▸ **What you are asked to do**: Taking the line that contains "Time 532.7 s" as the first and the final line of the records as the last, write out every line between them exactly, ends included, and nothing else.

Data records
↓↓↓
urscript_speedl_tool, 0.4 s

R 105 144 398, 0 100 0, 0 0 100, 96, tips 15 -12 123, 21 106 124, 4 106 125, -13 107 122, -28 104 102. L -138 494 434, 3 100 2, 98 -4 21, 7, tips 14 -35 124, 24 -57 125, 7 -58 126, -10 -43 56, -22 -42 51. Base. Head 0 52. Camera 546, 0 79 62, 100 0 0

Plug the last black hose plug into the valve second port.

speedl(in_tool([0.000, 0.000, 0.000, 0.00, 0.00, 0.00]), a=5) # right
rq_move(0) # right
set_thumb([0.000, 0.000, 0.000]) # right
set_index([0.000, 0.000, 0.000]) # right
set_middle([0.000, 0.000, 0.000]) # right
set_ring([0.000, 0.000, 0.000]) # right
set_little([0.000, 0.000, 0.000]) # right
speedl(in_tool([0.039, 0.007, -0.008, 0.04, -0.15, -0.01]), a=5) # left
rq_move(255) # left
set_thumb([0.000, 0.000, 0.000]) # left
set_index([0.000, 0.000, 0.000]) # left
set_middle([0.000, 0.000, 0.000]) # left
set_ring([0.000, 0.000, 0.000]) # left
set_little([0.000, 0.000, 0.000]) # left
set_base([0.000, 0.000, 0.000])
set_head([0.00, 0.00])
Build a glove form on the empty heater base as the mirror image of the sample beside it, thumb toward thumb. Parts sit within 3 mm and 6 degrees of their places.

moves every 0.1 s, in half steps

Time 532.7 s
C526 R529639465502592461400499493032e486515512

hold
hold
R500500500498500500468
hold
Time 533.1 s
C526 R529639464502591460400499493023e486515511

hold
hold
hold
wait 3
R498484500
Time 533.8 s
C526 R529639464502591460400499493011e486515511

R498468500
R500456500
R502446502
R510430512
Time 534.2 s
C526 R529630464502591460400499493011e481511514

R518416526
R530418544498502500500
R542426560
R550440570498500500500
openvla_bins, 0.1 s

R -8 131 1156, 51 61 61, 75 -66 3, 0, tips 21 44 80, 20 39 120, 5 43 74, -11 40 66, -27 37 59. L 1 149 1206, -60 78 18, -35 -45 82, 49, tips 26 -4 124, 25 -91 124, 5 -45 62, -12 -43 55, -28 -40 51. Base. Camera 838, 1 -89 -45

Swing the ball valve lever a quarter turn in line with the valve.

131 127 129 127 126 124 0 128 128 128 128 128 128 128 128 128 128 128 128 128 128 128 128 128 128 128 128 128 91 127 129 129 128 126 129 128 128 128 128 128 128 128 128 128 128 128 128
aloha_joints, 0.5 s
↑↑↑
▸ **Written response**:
Time 532.7 s
C526 R529639465502592461400499493032e486515512

hold
hold
R500500500498500500468
hold
Time 533.1 s
C526 R529639464502591460400499493023e486515511

hold
hold
hold
wait 3
R498484500
Time 533.8 s
C526 R529639464502591460400499493011e486515511

R498468500
R500456500
R502446502
R510430512
Time 534.2 s
C526 R529630464502591460400499493011e481511514

R518416526
R530418544498502500500
R542426560
R550440570498500500500
openvla_bins, 0.1 s

R -8 131 1156, 51 61 61, 75 -66 3, 0, tips 21 44 80, 20 39 120, 5 43 74, -11 40 66, -27 37 59. L 1 149 1206, -60 78 18, -35 -45 82, 49, tips 26 -4 124, 25 -91 124, 5 -45 62, -12 -43 55, -28 -40 51. Base. Camera 838, 1 -89 -45

Swing the ball valve lever a quarter turn in line with the valve.

131 127 129 127 126 124 0 128 128 128 128 128 128 128 128 128 128 128 128 128 128 128 128 128 128 128 128 128 91 127 129 129 128 126 129 128 128 128 128 128 128 128 128 128 128 128 128
aloha_joints, 0.5 s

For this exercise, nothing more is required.